We send a newsletter out TO PEOPLE WHO SUBSCRIBE to it (we are NOT
spammers, and include opting out options in every mailing). Again, we're
not spammers, and that's why I've been charged with keeping the mailing
list clean. We get a lot of "mailbox full" or "user not found" bounces,
and after we get three of these per address, I want to take that email
address out of our distribution list.

So, I've been using Outlook to import all the bounces from our server,
then I export the bounces to Access. Now in Access I've got a "body"
field that has the entirety of the bounce message, which differs across
all ISP's. Some say the reason, some just say it didn't get through, and
some have cryptic messages that don't really say much of anything. Also,
some include the first 20 lines or whatever of the original outgoing
message, some have the whole thing, some have the plain text version,
some put weird characters in, etc. The point here is that the email
address is never in the same place, so I can't count on code that looks
in a specific place inside the body. One thing they all have, though, is
the email address the original message was sent to (I can't use the
"From" filed, because it's just the postmaster, or sysadmin, or whatever,
of the ISP) SOMEWHERE in the body.

What I'd like to do is extract all the email addresses out of the bodies
of all these bounces, into a new field for that record. I tried several
permutations of my VERY limited knowledge of VBA, trying to locate the @
symbol, then getting all the characters to the right and left of the
symbol until a space is encountered. I couldn't figure out how to do
this, however.

Can someone here help me with this? I don't mind getting our own sending
address as well as the recipient's (a lot of bounces include the sender's
email address in the bounce message as well as the failed destination
address), because I figure I can run through the new field with just the
email addresses and delete our own sending address, leaving the
recipient's. Or, perhaps I'm going about it all wrong to begin with.
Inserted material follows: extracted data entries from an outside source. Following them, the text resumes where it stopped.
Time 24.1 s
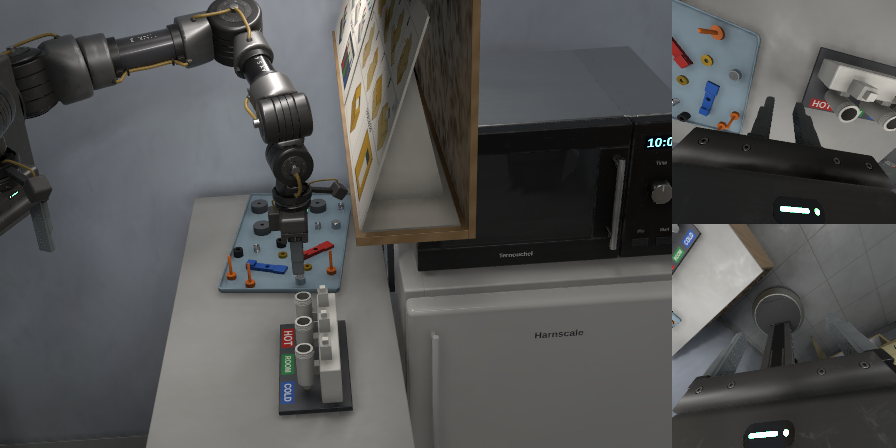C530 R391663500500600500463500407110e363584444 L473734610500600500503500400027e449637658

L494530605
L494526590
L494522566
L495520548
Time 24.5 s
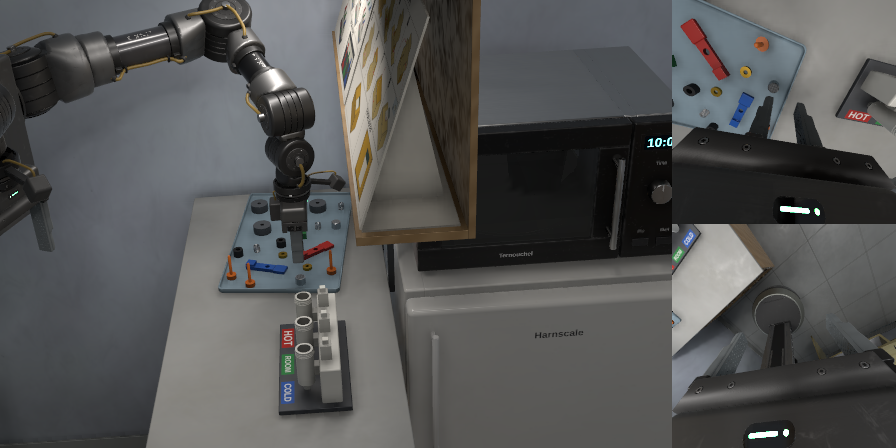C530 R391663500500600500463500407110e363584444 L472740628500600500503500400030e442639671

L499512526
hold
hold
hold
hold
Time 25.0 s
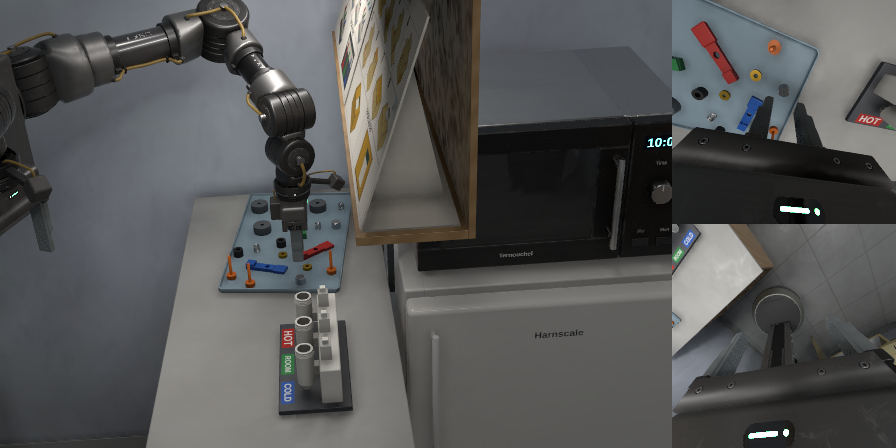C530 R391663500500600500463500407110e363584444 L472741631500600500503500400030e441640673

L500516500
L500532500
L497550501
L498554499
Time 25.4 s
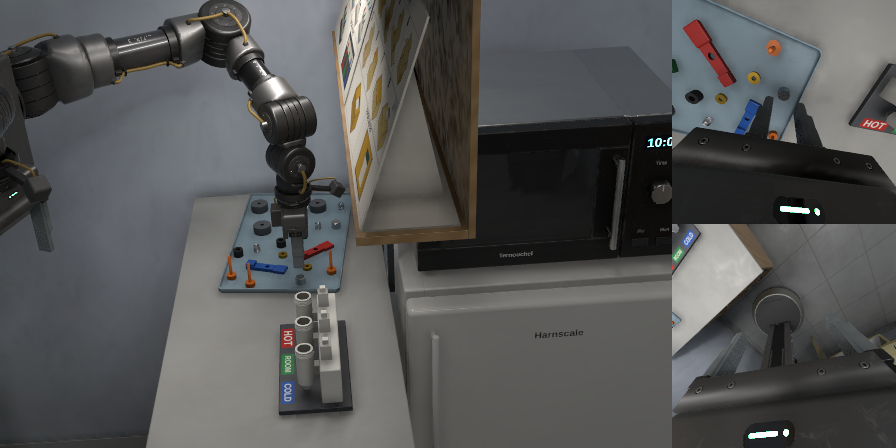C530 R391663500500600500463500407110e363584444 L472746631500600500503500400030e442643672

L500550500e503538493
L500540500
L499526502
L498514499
If
this is the wrong group to post to, please help direct me to a more
appropriate group if you could.

Any help, advice, samples, etc. would be greatly appreciated, and thanks
for reading.
 
J

John Spencer

Public Function fProbableEmail(strIN)
Dim vArray as Variant
Dim I as Long
Dim strReturn as String
Dim strMailAddress as string

if Len(strIN & "") = 0 then
fProbableEmail = strIN
exit function
ELSe
vArray = Split(strIn," ")
For I = Lbound(vArray) to UBound(vArray)
If vArray(I) LIKE "*[@]*" Then
If vArray(I) LIKE "*@YourDomain.com*" Then
'Screen out addresses at your domain
Else
strMailAddress = vArray(I)
'look for CR and strip to the Cr
strMailAddress = Left(strMailAddress, _
Instr(1, strMailAddress & vbCr, vbCr)-1)
'look for LineFeed and strip to the linefeed
strMailAddress = Left(strMailAddress, _
Instr(1, strMailAddress & vbLF, vbLf)-1)
'look for Tab and strip to the Tab
strMailAddress = Left(strMailAddress, _
Instr(1, strMailAddress & VbTab, VbTab)-1)
'look for Comma and strip to the Comma
strMailAddress = Left(strMailAddress, _
Instr(1, strMailAddress & ",", ",")-1)

strReturn = "; " & strMailAddress & strReturn

End if

End If
Next I
End if

fProblemEmail = Mid(strReturn, 3)

End Function




'====================================================
John Spencer
Access MVP 2002-2005, 2007
Center for Health Program Development and Management
University of Maryland Baltimore County
'====================================================
 
C

CompleteNewb

John:

Thanks so much for giving it a go, but that returns nothing for all the
fields.

I'm already impressed with the first try, and I'll see if I can muddle
through tacking on some secondary routines to run once I have the new field
created. It already saves me amazing amounts of time.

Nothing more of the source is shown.